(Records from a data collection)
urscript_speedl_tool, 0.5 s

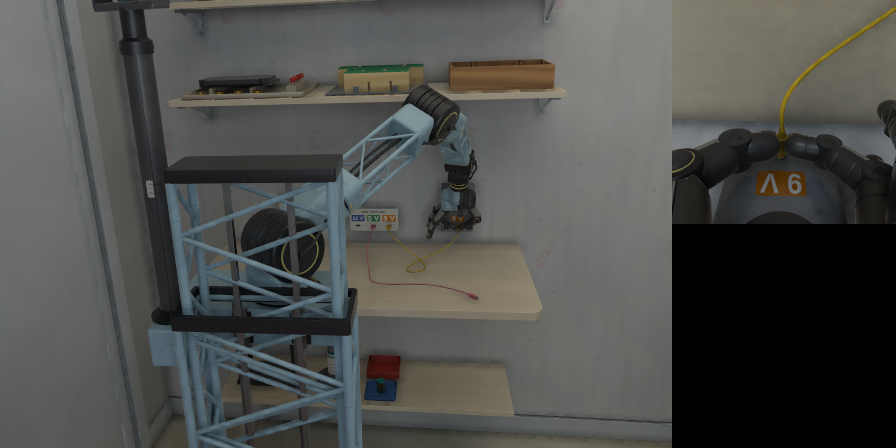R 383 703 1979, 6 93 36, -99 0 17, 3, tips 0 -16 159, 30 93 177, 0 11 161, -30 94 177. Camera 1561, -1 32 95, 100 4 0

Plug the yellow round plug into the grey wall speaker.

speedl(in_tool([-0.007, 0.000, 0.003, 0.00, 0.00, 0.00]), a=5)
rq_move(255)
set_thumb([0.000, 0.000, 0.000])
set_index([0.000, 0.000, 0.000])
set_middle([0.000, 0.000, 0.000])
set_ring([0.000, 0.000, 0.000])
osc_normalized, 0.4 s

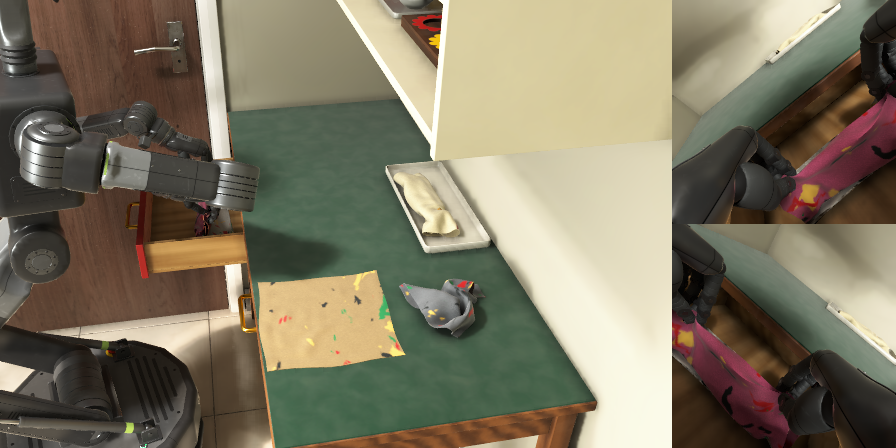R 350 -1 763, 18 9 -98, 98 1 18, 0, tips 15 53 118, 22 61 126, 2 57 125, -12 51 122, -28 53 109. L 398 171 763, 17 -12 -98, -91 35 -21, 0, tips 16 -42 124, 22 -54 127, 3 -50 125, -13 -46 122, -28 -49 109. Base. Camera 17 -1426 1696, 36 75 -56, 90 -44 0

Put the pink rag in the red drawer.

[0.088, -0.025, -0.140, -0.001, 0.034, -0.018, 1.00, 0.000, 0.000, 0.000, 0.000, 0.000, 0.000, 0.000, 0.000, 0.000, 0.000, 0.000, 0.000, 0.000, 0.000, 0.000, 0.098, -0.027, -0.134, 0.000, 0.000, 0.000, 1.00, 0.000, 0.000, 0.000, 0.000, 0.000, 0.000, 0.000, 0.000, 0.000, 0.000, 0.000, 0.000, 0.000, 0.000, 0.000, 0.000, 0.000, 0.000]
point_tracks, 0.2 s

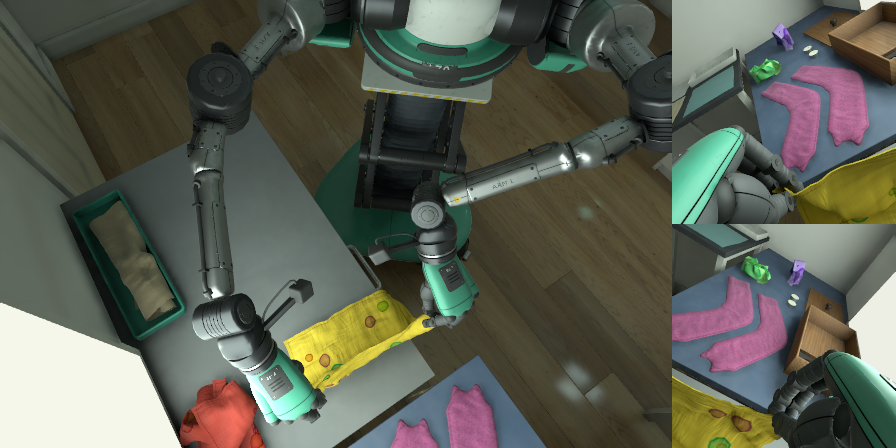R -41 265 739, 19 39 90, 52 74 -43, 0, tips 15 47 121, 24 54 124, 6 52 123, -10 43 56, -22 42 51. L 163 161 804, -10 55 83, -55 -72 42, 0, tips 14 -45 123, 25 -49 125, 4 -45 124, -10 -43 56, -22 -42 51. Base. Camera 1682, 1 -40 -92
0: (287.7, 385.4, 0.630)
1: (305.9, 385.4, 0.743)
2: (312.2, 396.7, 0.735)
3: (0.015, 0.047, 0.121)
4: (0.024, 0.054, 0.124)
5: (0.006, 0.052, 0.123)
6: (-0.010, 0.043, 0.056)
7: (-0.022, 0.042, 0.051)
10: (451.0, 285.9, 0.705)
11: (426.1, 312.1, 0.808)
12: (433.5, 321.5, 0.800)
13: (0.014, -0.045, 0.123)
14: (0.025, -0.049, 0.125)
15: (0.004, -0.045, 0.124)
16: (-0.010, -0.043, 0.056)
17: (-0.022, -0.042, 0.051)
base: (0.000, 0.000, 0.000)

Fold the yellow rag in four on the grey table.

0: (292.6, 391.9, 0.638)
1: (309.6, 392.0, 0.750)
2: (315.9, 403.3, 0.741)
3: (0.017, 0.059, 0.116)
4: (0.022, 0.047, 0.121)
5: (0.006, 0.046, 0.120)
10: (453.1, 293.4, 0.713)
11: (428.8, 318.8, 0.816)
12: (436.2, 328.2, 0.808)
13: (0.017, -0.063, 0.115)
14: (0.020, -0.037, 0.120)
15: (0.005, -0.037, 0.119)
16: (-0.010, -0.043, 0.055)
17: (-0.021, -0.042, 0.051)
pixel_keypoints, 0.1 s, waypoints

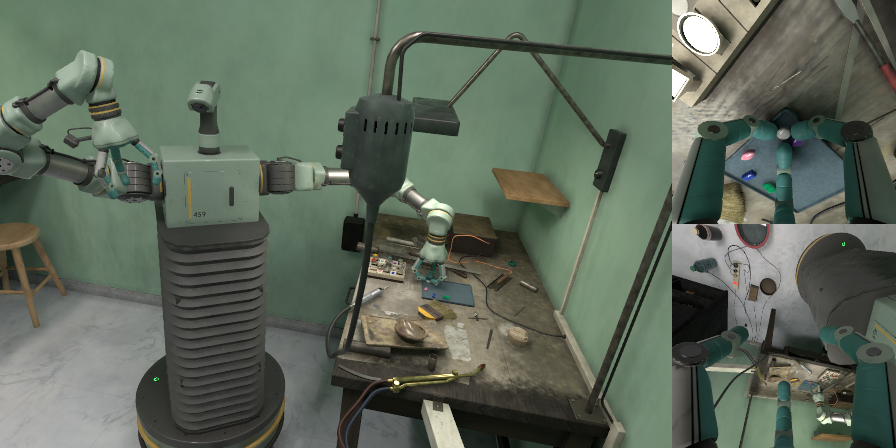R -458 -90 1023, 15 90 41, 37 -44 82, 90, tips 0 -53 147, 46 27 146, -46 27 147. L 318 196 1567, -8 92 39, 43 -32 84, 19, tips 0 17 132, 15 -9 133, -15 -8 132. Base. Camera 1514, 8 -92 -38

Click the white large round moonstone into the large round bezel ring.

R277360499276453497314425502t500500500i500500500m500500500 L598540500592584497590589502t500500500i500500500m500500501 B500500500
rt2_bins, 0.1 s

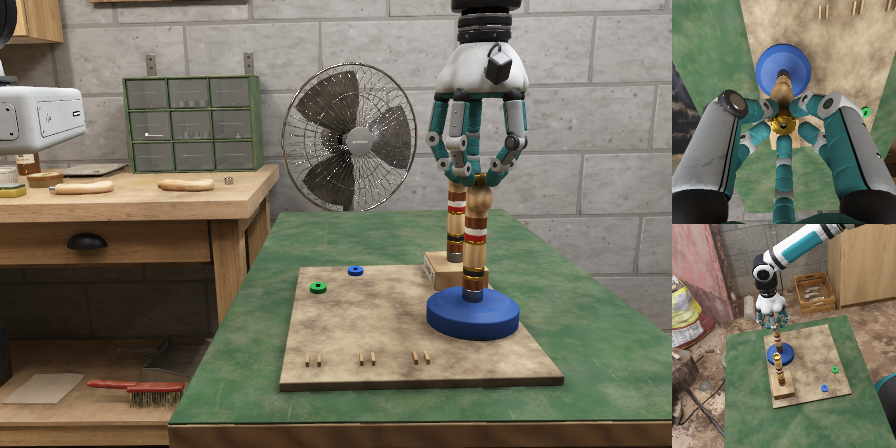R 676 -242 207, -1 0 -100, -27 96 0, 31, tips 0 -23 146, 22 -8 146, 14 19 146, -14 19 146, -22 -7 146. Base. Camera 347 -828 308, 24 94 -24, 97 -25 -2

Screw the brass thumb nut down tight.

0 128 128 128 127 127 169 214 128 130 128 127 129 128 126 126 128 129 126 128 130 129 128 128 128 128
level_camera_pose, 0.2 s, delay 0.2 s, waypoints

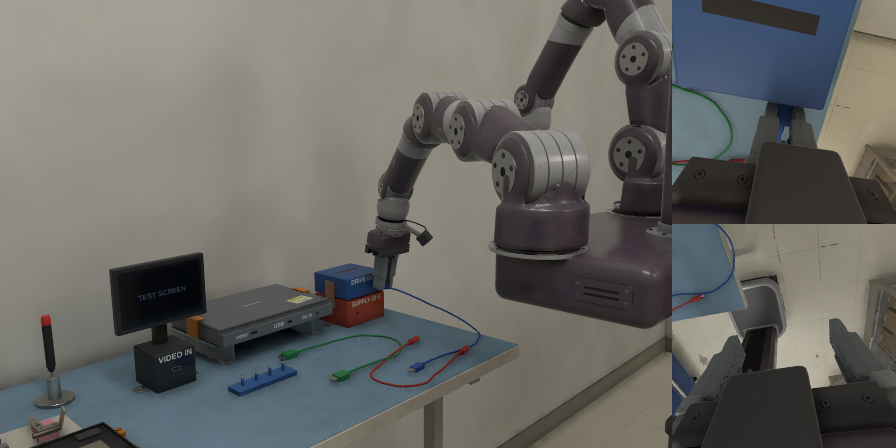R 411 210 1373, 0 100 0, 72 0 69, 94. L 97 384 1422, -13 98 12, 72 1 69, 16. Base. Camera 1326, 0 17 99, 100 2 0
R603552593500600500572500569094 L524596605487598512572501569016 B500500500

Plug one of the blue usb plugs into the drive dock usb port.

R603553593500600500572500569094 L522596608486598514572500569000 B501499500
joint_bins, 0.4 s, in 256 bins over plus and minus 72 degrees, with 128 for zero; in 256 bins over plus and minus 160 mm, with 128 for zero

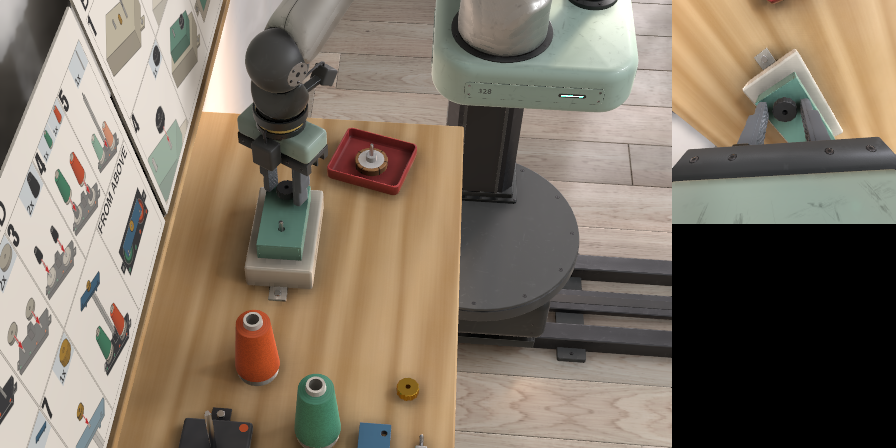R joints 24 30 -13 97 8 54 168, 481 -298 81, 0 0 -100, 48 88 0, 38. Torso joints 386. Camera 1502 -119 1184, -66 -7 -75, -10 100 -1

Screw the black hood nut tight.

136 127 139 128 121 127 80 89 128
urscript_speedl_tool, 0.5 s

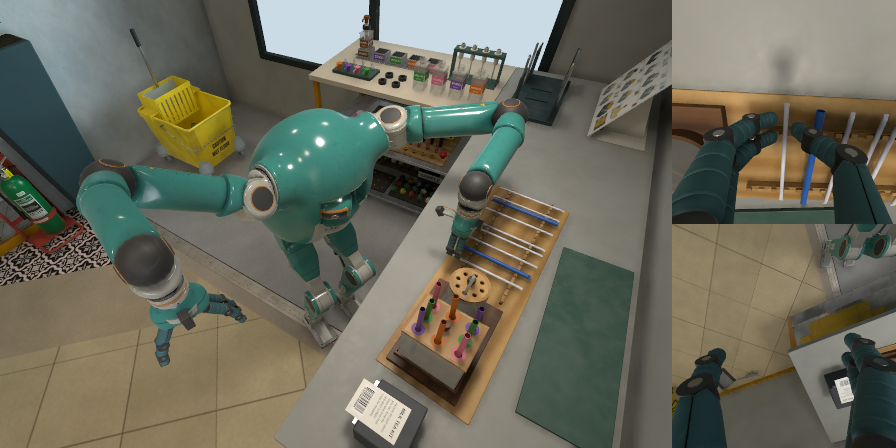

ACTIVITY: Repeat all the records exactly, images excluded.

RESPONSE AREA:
urscript_speedl_tool, 0.5 s

R 383 703 1979, 6 93 36, -99 0 17, 3, tips 0 -16 159, 30 93 177, 0 11 161, -30 94 177. Camera 1561, -1 32 95, 100 4 0

Plug the yellow round plug into the grey wall speaker.

speedl(in_tool([-0.007, 0.000, 0.003, 0.00, 0.00, 0.00]), a=5)
rq_move(255)
set_thumb([0.000, 0.000, 0.000])
set_index([0.000, 0.000, 0.000])
set_middle([0.000, 0.000, 0.000])
set_ring([0.000, 0.000, 0.000])
osc_normalized, 0.4 s

R 350 -1 763, 18 9 -98, 98 1 18, 0, tips 15 53 118, 22 61 126, 2 57 125, -12 51 122, -28 53 109. L 398 171 763, 17 -12 -98, -91 35 -21, 0, tips 16 -42 124, 22 -54 127, 3 -50 125, -13 -46 122, -28 -49 109. Base. Camera 17 -1426 1696, 36 75 -56, 90 -44 0

Put the pink rag in the red drawer.

[0.088, -0.025, -0.140, -0.001, 0.034, -0.018, 1.00, 0.000, 0.000, 0.000, 0.000, 0.000, 0.000, 0.000, 0.000, 0.000, 0.000, 0.000, 0.000, 0.000, 0.000, 0.000, 0.098, -0.027, -0.134, 0.000, 0.000, 0.000, 1.00, 0.000, 0.000, 0.000, 0.000, 0.000, 0.000, 0.000, 0.000, 0.000, 0.000, 0.000, 0.000, 0.000, 0.000, 0.000, 0.000, 0.000, 0.000]
point_tracks, 0.2 s

R -41 265 739, 19 39 90, 52 74 -43, 0, tips 15 47 121, 24 54 124, 6 52 123, -10 43 56, -22 42 51. L 163 161 804, -10 55 83, -55 -72 42, 0, tips 14 -45 123, 25 -49 125, 4 -45 124, -10 -43 56, -22 -42 51. Base. Camera 1682, 1 -40 -92
0: (287.7, 385.4, 0.630)
1: (305.9, 385.4, 0.743)
2: (312.2, 396.7, 0.735)
3: (0.015, 0.047, 0.121)
4: (0.024, 0.054, 0.124)
5: (0.006, 0.052, 0.123)
6: (-0.010, 0.043, 0.056)
7: (-0.022, 0.042, 0.051)
10: (451.0, 285.9, 0.705)
11: (426.1, 312.1, 0.808)
12: (433.5, 321.5, 0.800)
13: (0.014, -0.045, 0.123)
14: (0.025, -0.049, 0.125)
15: (0.004, -0.045, 0.124)
16: (-0.010, -0.043, 0.056)
17: (-0.022, -0.042, 0.051)
base: (0.000, 0.000, 0.000)

Fold the yellow rag in four on the grey table.

0: (292.6, 391.9, 0.638)
1: (309.6, 392.0, 0.750)
2: (315.9, 403.3, 0.741)
3: (0.017, 0.059, 0.116)
4: (0.022, 0.047, 0.121)
5: (0.006, 0.046, 0.120)
10: (453.1, 293.4, 0.713)
11: (428.8, 318.8, 0.816)
12: (436.2, 328.2, 0.808)
13: (0.017, -0.063, 0.115)
14: (0.020, -0.037, 0.120)
15: (0.005, -0.037, 0.119)
16: (-0.010, -0.043, 0.055)
17: (-0.021, -0.042, 0.051)
pixel_keypoints, 0.1 s, waypoints

R -458 -90 1023, 15 90 41, 37 -44 82, 90, tips 0 -53 147, 46 27 146, -46 27 147. L 318 196 1567, -8 92 39, 43 -32 84, 19, tips 0 17 132, 15 -9 133, -15 -8 132. Base. Camera 1514, 8 -92 -38

Click the white large round moonstone into the large round bezel ring.

R277360499276453497314425502t500500500i500500500m500500500 L598540500592584497590589502t500500500i500500500m500500501 B500500500
rt2_bins, 0.1 s

R 676 -242 207, -1 0 -100, -27 96 0, 31, tips 0 -23 146, 22 -8 146, 14 19 146, -14 19 146, -22 -7 146. Base. Camera 347 -828 308, 24 94 -24, 97 -25 -2

Screw the brass thumb nut down tight.

0 128 128 128 127 127 169 214 128 130 128 127 129 128 126 126 128 129 126 128 130 129 128 128 128 128
level_camera_pose, 0.2 s, delay 0.2 s, waypoints

R 411 210 1373, 0 100 0, 72 0 69, 94. L 97 384 1422, -13 98 12, 72 1 69, 16. Base. Camera 1326, 0 17 99, 100 2 0
R603552593500600500572500569094 L524596605487598512572501569016 B500500500

Plug one of the blue usb plugs into the drive dock usb port.

R603553593500600500572500569094 L522596608486598514572500569000 B501499500
joint_bins, 0.4 s, in 256 bins over plus and minus 72 degrees, with 128 for zero; in 256 bins over plus and minus 160 mm, with 128 for zero

R joints 24 30 -13 97 8 54 168, 481 -298 81, 0 0 -100, 48 88 0, 38. Torso joints 386. Camera 1502 -119 1184, -66 -7 -75, -10 100 -1

Screw the black hood nut tight.

136 127 139 128 121 127 80 89 128
urscript_speedl_tool, 0.5 s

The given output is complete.